Creating an SQS Queue

Updated 2026-04-20
2 min read

Introduction

Amazon Simple Queue Service (SQS) is a fully managed message queuing service. While SNS uses a "push" model, SQS uses a "pull" (polling) model.

SQS is used to decouple microservices. If Service A generates tasks faster than Service B can process them, Service A sends the tasks to an SQS Queue. Service B then pulls tasks from the queue at its own pace, preventing it from crashing under heavy load.

Queue Types

When creating a queue, you must choose between two types:

  1. Standard Queues: Offer maximum throughput, best-effort ordering, and at-least-once delivery. A message might be delivered more than once, and the order is not strictly guaranteed.
  2. FIFO (First-In-First-Out) Queues: Messages are processed exactly once, in the exact order that they are sent. The tradeoff is that FIFO queues have lower throughput limits (3,000 messages per second).

Creating a Queue via CLI

To create a standard queue using the AWS CLI:

aws sqs create-queue --queue-name MyStandardQueue

The command returns a QueueUrl. You use this URL in your application code to send or receive messages.

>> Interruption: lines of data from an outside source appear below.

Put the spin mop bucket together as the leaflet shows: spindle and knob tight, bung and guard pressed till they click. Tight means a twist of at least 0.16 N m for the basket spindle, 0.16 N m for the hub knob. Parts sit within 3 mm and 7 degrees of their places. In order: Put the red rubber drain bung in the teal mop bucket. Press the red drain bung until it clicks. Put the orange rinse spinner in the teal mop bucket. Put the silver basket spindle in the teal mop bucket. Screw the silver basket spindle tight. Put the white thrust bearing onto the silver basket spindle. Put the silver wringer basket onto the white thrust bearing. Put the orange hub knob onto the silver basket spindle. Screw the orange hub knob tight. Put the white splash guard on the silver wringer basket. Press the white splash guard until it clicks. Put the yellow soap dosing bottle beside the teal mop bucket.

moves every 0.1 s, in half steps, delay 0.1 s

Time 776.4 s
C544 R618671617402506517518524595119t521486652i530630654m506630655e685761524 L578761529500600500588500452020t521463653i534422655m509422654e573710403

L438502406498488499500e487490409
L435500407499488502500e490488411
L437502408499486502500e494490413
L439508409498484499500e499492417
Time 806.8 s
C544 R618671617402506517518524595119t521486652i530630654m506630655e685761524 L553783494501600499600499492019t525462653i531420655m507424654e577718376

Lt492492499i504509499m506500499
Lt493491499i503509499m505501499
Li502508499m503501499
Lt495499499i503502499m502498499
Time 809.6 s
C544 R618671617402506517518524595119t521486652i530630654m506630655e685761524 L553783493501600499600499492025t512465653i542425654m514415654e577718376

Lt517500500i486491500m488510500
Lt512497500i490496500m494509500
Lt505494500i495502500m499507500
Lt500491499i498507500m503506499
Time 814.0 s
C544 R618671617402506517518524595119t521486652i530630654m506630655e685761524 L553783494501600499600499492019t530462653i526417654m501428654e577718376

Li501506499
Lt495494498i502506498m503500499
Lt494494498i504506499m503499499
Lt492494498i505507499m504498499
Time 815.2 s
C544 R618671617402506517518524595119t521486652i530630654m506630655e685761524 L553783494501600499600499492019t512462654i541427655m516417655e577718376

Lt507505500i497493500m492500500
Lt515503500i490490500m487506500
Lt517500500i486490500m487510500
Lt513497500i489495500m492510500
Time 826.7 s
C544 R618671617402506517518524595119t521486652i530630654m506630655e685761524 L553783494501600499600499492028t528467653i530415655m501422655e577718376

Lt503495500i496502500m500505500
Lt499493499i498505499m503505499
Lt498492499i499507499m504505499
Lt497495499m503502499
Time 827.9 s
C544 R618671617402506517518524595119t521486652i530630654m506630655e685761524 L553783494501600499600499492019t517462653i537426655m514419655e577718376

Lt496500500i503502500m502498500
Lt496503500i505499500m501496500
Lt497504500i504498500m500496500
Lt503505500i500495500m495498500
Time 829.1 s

To create a FIFO queue, you must append .fifo to the queue name and specify the FifoQueue attribute:

aws sqs create-queue \
    --queue-name MyOrderQueue.fifo \
    --attributes FifoQueue=true

Dead-Letter Queues (DLQ)

If a message cannot be processed (e.g., your consumer application throws an error every time it tries to read a malformed message), SQS will retry indefinitely by default. To prevent infinite loops, you should always configure a Dead-Letter Queue. After a message fails processing a specified number of times, SQS moves it to the DLQ so developers can analyze the bad message later without blocking the main queue.